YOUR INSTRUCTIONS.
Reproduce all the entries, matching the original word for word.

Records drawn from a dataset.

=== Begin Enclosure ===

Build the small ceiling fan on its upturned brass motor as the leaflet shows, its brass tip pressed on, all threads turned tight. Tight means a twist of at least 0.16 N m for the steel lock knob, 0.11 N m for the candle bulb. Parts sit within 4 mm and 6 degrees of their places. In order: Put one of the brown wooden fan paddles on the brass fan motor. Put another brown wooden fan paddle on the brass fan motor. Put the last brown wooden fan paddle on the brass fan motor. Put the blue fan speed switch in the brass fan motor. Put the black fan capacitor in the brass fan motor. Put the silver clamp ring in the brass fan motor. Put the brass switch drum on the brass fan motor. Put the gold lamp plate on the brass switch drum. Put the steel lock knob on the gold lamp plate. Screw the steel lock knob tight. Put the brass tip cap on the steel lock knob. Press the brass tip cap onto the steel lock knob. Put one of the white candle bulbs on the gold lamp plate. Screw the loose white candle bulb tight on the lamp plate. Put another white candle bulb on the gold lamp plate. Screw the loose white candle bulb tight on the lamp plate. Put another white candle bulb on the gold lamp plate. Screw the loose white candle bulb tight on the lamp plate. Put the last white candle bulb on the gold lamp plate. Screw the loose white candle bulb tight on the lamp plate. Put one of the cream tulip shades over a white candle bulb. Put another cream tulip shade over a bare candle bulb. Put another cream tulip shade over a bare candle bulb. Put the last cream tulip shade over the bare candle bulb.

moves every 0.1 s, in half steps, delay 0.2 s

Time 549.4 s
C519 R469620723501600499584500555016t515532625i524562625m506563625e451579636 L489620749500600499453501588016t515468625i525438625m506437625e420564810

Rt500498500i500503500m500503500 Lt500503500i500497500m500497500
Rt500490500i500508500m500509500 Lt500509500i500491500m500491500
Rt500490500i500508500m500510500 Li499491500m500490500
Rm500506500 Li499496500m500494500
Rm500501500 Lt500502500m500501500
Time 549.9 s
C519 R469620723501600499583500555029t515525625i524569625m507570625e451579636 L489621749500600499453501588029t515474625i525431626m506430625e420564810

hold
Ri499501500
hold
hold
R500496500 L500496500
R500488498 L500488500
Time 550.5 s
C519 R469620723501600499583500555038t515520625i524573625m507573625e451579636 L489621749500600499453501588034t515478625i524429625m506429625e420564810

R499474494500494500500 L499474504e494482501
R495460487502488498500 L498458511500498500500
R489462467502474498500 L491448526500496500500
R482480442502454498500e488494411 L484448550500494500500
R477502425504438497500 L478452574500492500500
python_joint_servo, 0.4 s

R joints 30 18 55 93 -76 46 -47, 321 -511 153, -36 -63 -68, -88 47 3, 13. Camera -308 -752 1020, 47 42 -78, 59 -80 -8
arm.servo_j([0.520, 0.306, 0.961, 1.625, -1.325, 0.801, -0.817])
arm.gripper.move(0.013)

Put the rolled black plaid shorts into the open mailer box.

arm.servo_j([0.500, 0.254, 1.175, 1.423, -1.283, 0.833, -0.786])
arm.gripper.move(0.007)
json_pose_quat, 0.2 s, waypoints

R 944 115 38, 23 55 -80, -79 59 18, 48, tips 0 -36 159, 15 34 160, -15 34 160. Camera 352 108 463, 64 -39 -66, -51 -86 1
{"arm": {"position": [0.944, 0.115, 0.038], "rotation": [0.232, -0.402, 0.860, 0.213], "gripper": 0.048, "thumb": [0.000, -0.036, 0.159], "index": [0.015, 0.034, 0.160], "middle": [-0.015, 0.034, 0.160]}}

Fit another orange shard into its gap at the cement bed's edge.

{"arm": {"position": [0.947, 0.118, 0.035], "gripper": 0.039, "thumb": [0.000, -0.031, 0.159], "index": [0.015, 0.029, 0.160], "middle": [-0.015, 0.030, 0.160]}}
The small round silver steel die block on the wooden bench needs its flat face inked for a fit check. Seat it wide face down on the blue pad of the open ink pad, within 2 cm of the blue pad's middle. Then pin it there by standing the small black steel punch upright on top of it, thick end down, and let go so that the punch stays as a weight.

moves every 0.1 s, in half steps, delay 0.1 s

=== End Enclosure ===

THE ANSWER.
Build the small ceiling fan on its upturned brass motor as the leaflet shows, its brass tip pressed on, all threads turned tight. Tight means a twist of at least 0.16 N m for the steel lock knob, 0.11 N m for the candle bulb. Parts sit within 4 mm and 6 degrees of their places. In order: Put one of the brown wooden fan paddles on the brass fan motor. Put another brown wooden fan paddle on the brass fan motor. Put the last brown wooden fan paddle on the brass fan motor. Put the blue fan speed switch in the brass fan motor. Put the black fan capacitor in the brass fan motor. Put the silver clamp ring in the brass fan motor. Put the brass switch drum on the brass fan motor. Put the gold lamp plate on the brass switch drum. Put the steel lock knob on the gold lamp plate. Screw the steel lock knob tight. Put the brass tip cap on the steel lock knob. Press the brass tip cap onto the steel lock knob. Put one of the white candle bulbs on the gold lamp plate. Screw the loose white candle bulb tight on the lamp plate. Put another white candle bulb on the gold lamp plate. Screw the loose white candle bulb tight on the lamp plate. Put another white candle bulb on the gold lamp plate. Screw the loose white candle bulb tight on the lamp plate. Put the last white candle bulb on the gold lamp plate. Screw the loose white candle bulb tight on the lamp plate. Put one of the cream tulip shades over a white candle bulb. Put another cream tulip shade over a bare candle bulb. Put another cream tulip shade over a bare candle bulb. Put the last cream tulip shade over the bare candle bulb.

moves every 0.1 s, in half steps, delay 0.2 s

Time 549.4 s
C519 R469620723501600499584500555016t515532625i524562625m506563625e451579636 L489620749500600499453501588016t515468625i525438625m506437625e420564810

Rt500498500i500503500m500503500 Lt500503500i500497500m500497500
Rt500490500i500508500m500509500 Lt500509500i500491500m500491500
Rt500490500i500508500m500510500 Li499491500m500490500
Rm500506500 Li499496500m500494500
Rm500501500 Lt500502500m500501500
Time 549.9 s
C519 R469620723501600499583500555029t515525625i524569625m507570625e451579636 L489621749500600499453501588029t515474625i525431626m506430625e420564810

hold
Ri499501500
hold
hold
R500496500 L500496500
R500488498 L500488500
Time 550.5 s
C519 R469620723501600499583500555038t515520625i524573625m507573625e451579636 L489621749500600499453501588034t515478625i524429625m506429625e420564810

R499474494500494500500 L499474504e494482501
R495460487502488498500 L498458511500498500500
R489462467502474498500 L491448526500496500500
R482480442502454498500e488494411 L484448550500494500500
R477502425504438497500 L478452574500492500500
python_joint_servo, 0.4 s

R joints 30 18 55 93 -76 46 -47, 321 -511 153, -36 -63 -68, -88 47 3, 13. Camera -308 -752 1020, 47 42 -78, 59 -80 -8
arm.servo_j([0.520, 0.306, 0.961, 1.625, -1.325, 0.801, -0.817])
arm.gripper.move(0.013)

Put the rolled black plaid shorts into the open mailer box.

arm.servo_j([0.500, 0.254, 1.175, 1.423, -1.283, 0.833, -0.786])
arm.gripper.move(0.007)
json_pose_quat, 0.2 s, waypoints

R 944 115 38, 23 55 -80, -79 59 18, 48, tips 0 -36 159, 15 34 160, -15 34 160. Camera 352 108 463, 64 -39 -66, -51 -86 1
{"arm": {"position": [0.944, 0.115, 0.038], "rotation": [0.232, -0.402, 0.860, 0.213], "gripper": 0.048, "thumb": [0.000, -0.036, 0.159], "index": [0.015, 0.034, 0.160], "middle": [-0.015, 0.034, 0.160]}}

Fit another orange shard into its gap at the cement bed's edge.

{"arm": {"position": [0.947, 0.118, 0.035], "gripper": 0.039, "thumb": [0.000, -0.031, 0.159], "index": [0.015, 0.029, 0.160], "middle": [-0.015, 0.030, 0.160]}}
The small round silver steel die block on the wooden bench needs its flat face inked for a fit check. Seat it wide face down on the blue pad of the open ink pad, within 2 cm of the blue pad's middle. Then pin it there by standing the small black steel punch upright on top of it, thick end down, and let go so that the punch stays as a weight.

moves every 0.1 s, in half steps, delay 0.1 s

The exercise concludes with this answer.